Last week the government IT agency BECTA finally published their assessment of the potential benefits of using open source software in schools. The report contains some surprising conclusions – even for longstanding open source advocates like myself – such as the finding that primary schools could cut their computer budgets by nearly half if they were to replace their proprietary (read Microsoft) systems with OSS alternatives.

As you might expect Microsoft have rubbished the report, citing a number of shortcomings in the research carried out by BECTA. But even if the points Microsoft make are vaid, it’s difficult to see how they can possibly claim that their solutions provide better value for money for schools in the face of the evidence.

Sure, open source software isn’t a magic ticket that’ll guarantee you save money, but if you know what you’re doing with it then the evidence seems to point to a number of potential benefits.

And the most interesting thing about this report? According to the meta-information embedded in the PDF file on BECTA’s web site, it was produced on by Quark Express on a Mac. That’s a proprietary software package, running on a proprietary OS running on proprietary hardware. Still, I guess it proves that they’re not just a bunch of open source zealots 🙂

10k

Long time no blog. Meh.

I did ten kilometres in the gym in total yesterday. Five kilometres of cycling, three of rowing and another two on the treadmill. I’d have done more on the treadmill if there’d been some free earlier on, before I tired myself out doing other things. I don’t hurt too much today though, which has got to be good. Maybe I’ll have a delayed reaction tomorrow or something.

Also, Planet Afterlife has been changed around so that it only requires a single cron job running on my work PC. The new cron job runs a script to build the HTML and RSS files and FTP them up to my UNIX web space on mimosa. This means that Planet Afterlife will still work if my PC’s IP address changes, as the process is no longer dependent on mimosa being able to wget the files off it.

Warwick people may be interested in a story about blog censorship, via Blogging Pro. But as it’s related to work it’s probably best that I don’t say why…

Not a good day

The courier with my replacement phone was supposed to turn up sometime between one o’clock and five o’ clock today. Naturally, he turned up at one minute past one and went away again when I wasn’t here.

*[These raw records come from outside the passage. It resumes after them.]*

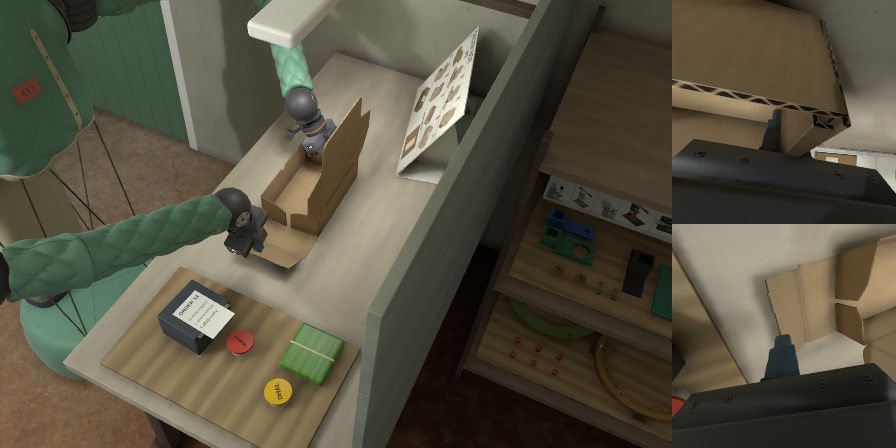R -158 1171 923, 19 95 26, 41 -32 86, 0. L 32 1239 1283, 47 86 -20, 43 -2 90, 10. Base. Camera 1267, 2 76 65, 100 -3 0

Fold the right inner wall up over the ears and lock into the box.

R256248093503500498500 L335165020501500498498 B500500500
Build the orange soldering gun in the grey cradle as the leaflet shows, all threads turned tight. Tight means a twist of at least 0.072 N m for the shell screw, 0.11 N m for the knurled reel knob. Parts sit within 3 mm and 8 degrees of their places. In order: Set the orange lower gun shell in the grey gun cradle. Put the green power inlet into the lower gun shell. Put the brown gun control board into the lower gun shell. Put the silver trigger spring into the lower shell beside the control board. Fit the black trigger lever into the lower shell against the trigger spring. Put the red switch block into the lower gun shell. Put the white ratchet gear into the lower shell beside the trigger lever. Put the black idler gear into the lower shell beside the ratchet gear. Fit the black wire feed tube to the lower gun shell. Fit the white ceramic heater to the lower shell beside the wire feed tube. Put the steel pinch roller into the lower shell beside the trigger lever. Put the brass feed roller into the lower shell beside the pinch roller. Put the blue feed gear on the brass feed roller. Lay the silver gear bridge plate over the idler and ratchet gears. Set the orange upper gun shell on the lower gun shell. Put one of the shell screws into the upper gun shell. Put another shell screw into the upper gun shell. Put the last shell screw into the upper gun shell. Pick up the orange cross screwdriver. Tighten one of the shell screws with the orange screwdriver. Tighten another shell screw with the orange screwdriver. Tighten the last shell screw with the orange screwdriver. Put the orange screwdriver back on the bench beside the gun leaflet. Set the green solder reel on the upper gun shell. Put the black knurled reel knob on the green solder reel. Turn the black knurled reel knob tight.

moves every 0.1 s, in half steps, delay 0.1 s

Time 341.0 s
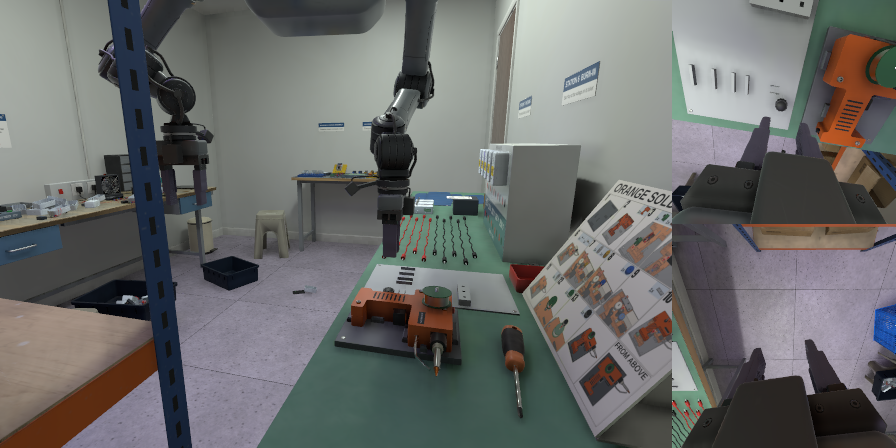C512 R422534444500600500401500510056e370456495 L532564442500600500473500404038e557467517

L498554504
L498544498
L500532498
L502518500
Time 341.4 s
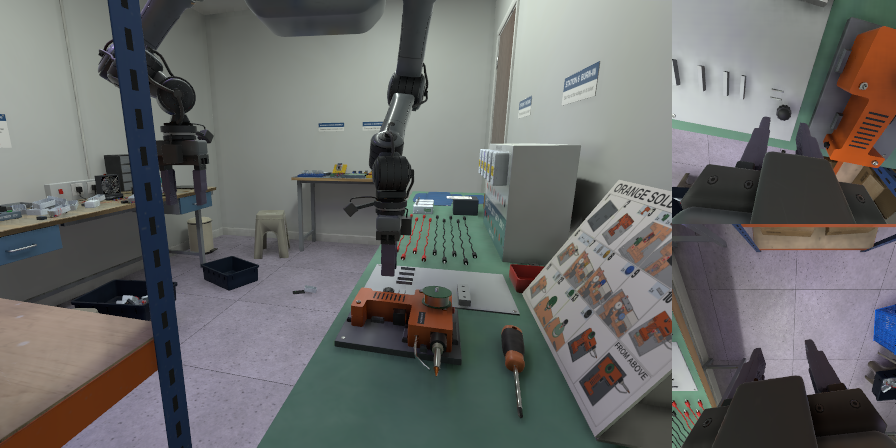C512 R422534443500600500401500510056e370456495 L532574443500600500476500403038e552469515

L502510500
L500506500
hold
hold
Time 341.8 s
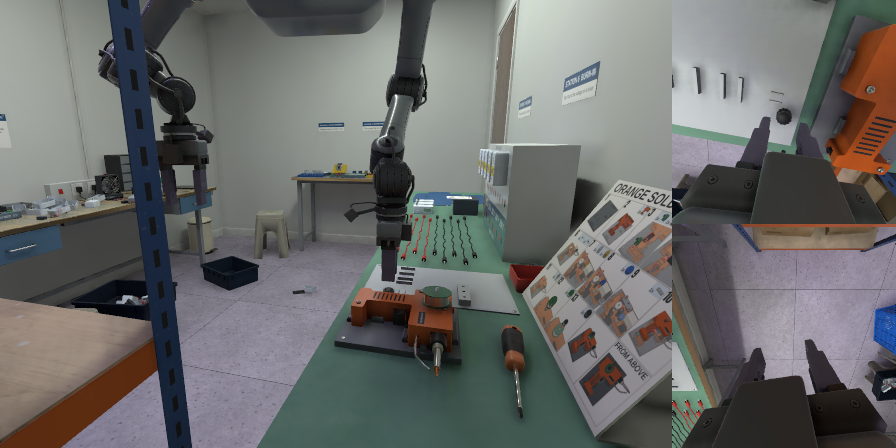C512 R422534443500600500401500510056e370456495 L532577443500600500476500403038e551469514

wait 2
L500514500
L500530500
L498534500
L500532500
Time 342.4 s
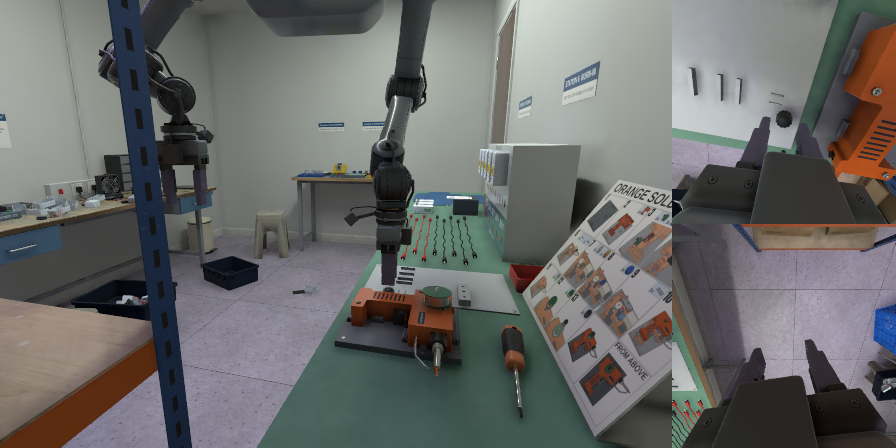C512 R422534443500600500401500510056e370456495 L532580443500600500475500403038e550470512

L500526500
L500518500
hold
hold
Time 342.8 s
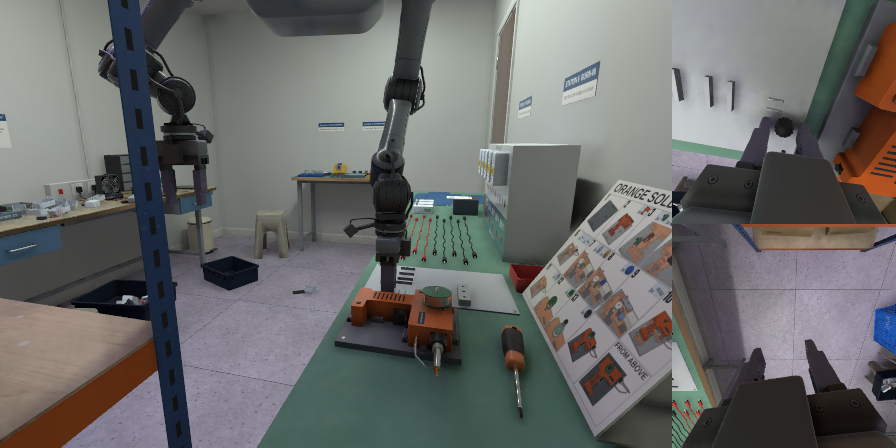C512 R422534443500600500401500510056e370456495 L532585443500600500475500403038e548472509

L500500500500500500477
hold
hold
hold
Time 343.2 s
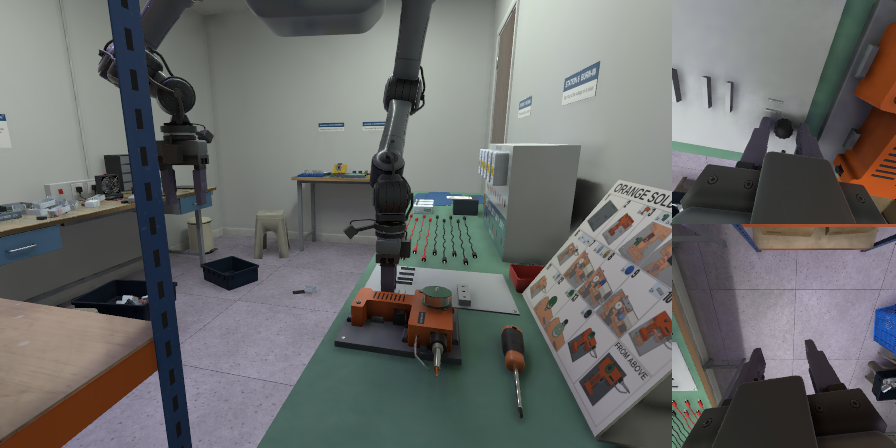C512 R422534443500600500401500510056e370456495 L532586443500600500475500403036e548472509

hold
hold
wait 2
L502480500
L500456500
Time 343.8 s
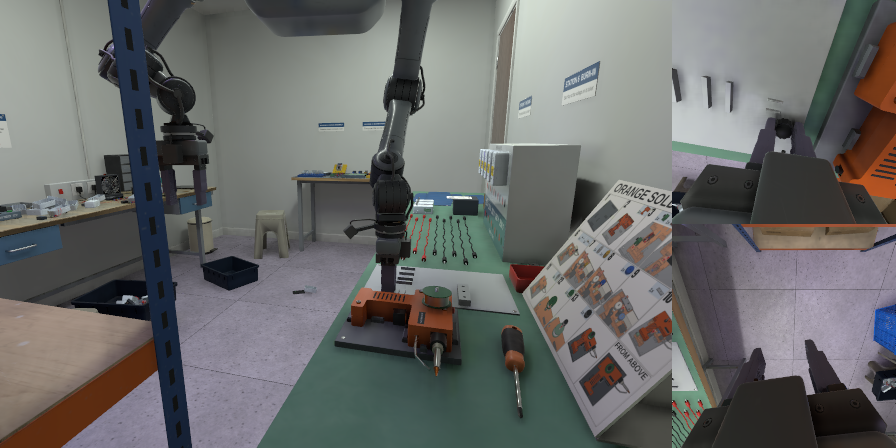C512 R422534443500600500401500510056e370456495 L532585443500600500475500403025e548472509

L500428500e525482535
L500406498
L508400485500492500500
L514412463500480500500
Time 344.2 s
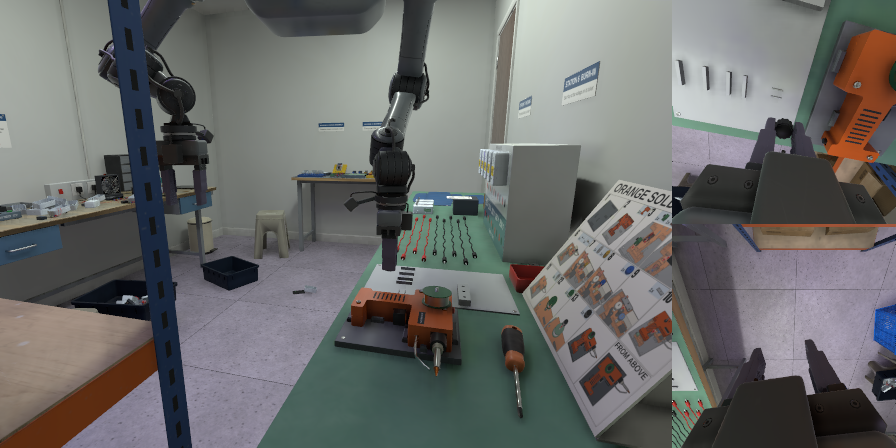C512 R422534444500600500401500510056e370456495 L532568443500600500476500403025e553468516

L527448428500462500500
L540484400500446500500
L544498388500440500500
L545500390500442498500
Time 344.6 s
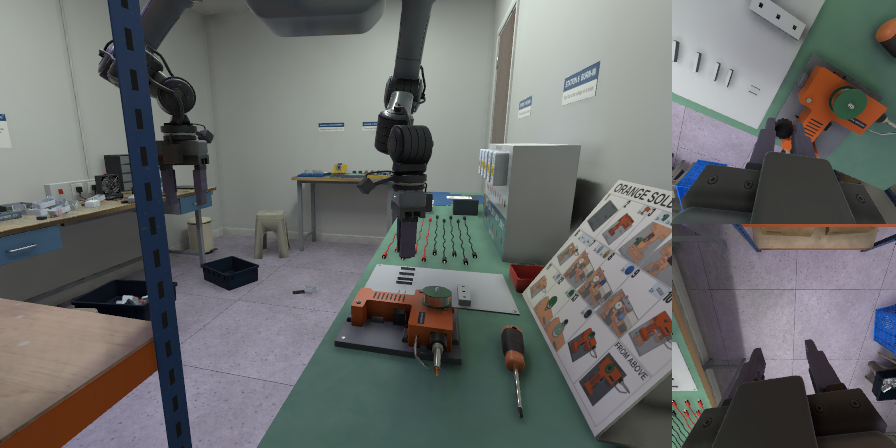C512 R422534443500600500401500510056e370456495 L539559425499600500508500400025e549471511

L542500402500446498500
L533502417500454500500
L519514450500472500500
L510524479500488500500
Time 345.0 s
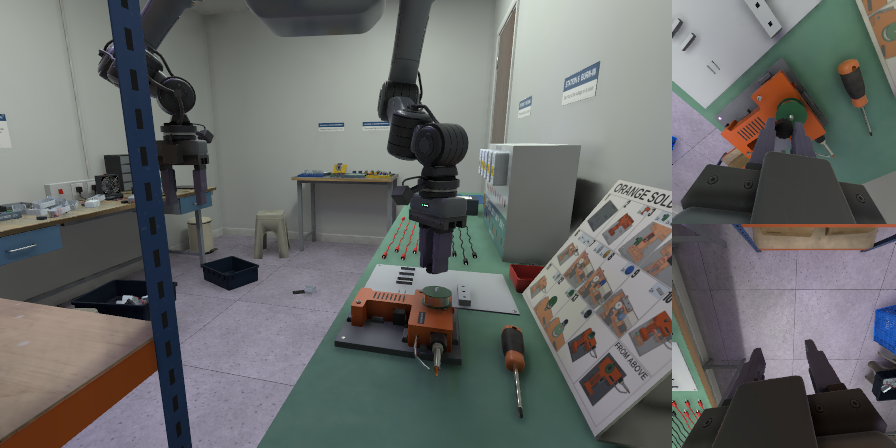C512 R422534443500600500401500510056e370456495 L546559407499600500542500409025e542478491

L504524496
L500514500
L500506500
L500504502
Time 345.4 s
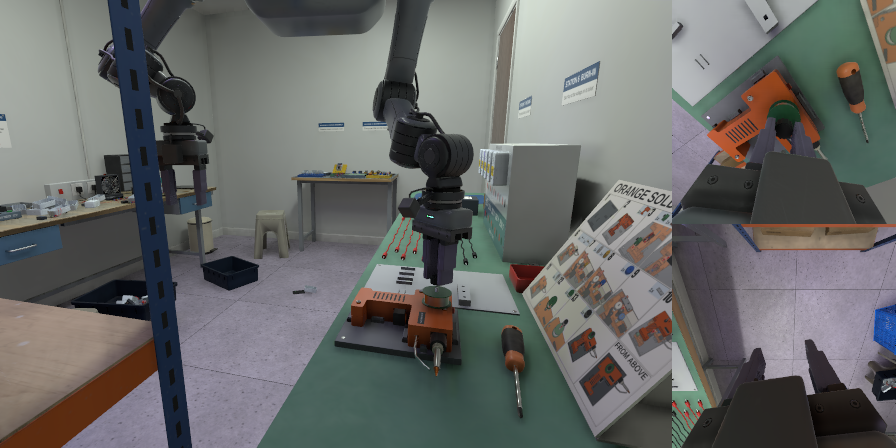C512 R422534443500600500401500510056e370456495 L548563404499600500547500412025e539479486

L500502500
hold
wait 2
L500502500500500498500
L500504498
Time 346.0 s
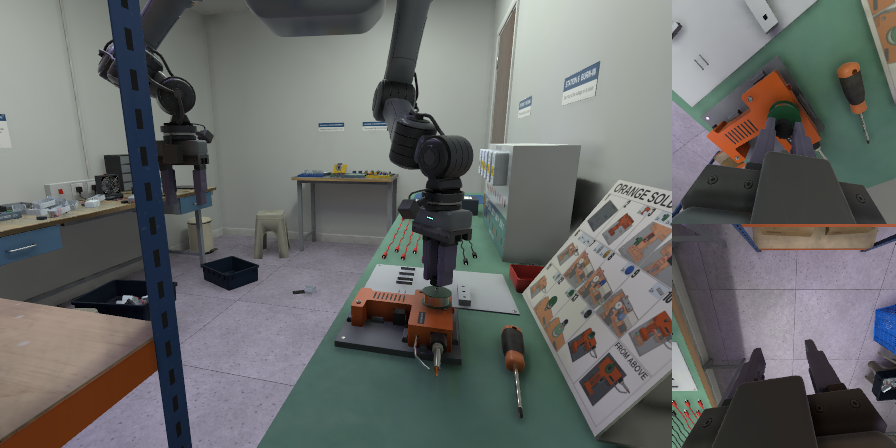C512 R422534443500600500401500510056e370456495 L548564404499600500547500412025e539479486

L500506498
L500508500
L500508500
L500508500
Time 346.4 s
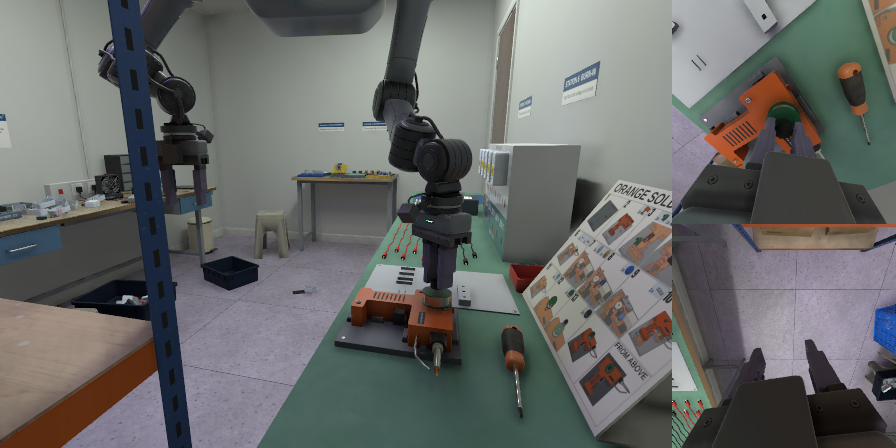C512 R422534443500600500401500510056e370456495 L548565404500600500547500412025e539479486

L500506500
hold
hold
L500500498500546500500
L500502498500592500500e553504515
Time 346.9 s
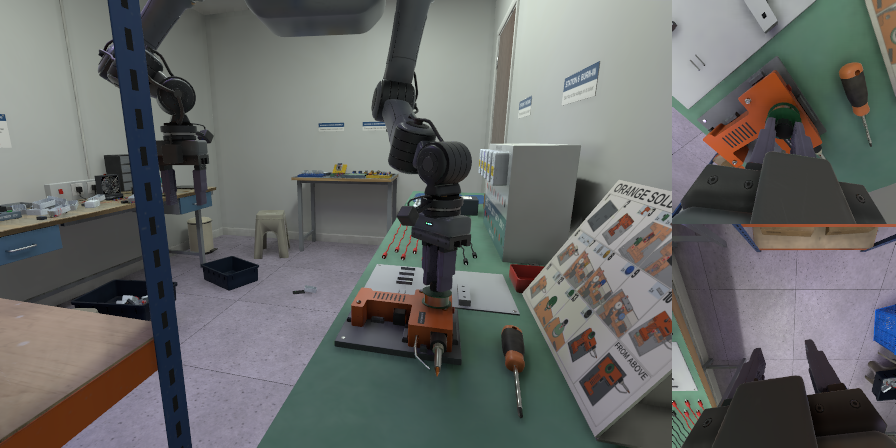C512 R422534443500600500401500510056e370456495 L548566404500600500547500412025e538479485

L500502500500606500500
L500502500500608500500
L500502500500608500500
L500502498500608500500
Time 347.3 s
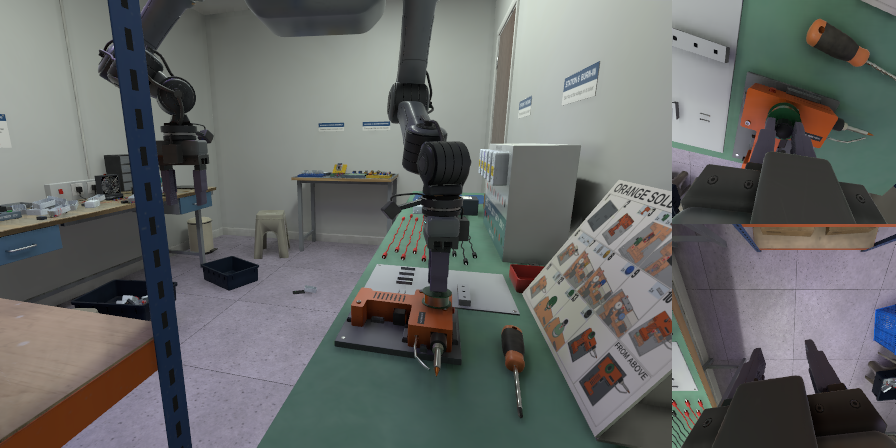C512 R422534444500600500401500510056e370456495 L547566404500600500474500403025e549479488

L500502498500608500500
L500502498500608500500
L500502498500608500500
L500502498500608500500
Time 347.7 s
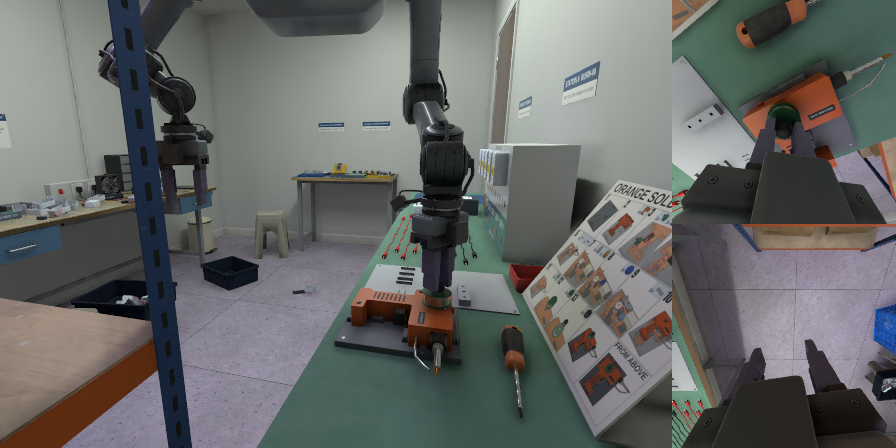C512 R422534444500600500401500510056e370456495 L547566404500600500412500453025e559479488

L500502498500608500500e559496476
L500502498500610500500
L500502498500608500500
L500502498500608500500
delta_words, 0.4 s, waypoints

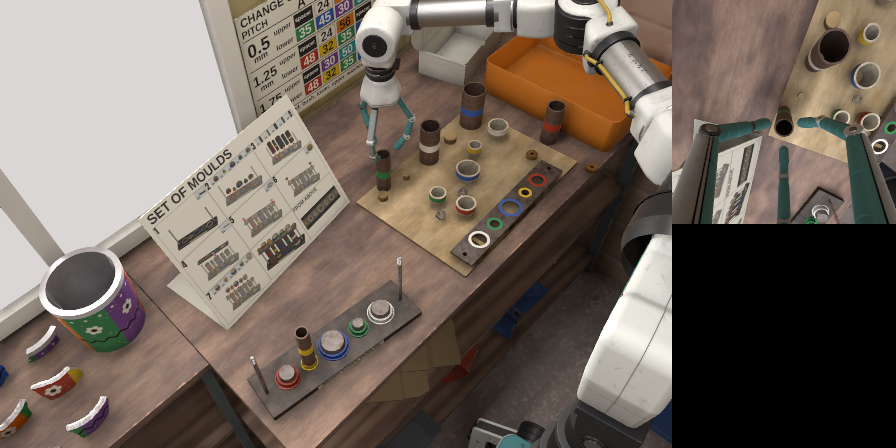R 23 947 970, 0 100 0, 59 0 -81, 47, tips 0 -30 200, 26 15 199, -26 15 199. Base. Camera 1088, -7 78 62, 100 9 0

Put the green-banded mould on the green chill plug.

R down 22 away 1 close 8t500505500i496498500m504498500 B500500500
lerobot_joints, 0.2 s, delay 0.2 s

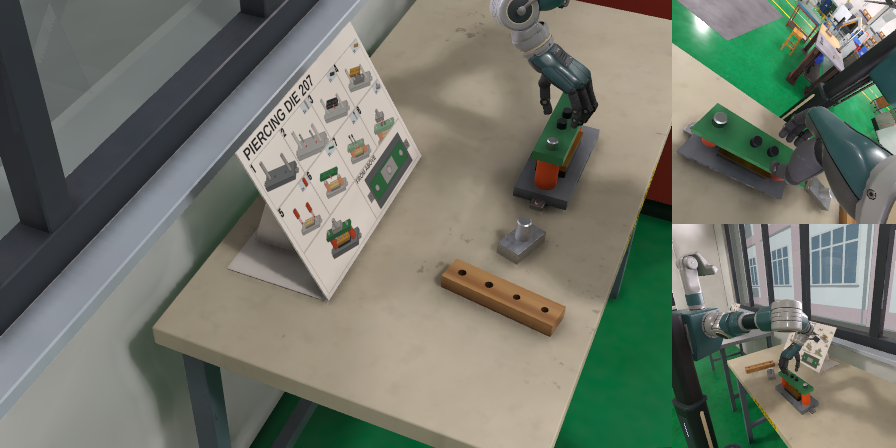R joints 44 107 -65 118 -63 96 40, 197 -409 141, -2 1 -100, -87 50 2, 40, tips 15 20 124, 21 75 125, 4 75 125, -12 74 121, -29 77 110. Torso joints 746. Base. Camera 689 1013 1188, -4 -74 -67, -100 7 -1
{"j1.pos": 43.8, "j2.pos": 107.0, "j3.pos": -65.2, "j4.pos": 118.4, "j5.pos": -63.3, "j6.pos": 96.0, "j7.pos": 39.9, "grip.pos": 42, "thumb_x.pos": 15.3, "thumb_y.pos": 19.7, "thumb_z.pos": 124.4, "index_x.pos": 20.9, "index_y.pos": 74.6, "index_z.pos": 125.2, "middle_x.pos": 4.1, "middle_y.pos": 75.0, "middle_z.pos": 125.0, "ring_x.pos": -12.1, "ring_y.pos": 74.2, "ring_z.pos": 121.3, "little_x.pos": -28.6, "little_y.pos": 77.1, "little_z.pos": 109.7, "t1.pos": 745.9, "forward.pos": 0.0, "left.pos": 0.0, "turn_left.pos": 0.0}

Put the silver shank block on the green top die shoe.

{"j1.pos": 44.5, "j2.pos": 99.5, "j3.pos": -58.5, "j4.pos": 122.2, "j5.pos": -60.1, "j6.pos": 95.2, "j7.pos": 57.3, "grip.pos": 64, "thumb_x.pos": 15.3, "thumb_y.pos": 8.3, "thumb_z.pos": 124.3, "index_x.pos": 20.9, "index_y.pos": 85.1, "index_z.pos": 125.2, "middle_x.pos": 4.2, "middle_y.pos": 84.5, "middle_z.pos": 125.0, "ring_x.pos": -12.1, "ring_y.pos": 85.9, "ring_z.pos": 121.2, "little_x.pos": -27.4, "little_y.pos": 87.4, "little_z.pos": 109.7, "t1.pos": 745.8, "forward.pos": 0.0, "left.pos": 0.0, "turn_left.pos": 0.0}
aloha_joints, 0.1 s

So I phoned up Orange when I got in fifteen minutes later, only to be told that they can’t contact the courier and neither can they arrange for a new delivery date until the courier notifies them that the delivery failed at the end of his shift at around five o’ clock. Bastards.

To help calm myself down slightly, I went over to the Union to have a game of pool with Pat. Only to discover that (a) most of the tables weren’t working, (b) the few that were have been modified so as to require 70p (up by a whole ten pence!) and (c) the one we used in the end wouldn’t give us the last red ball, so we had to play without it.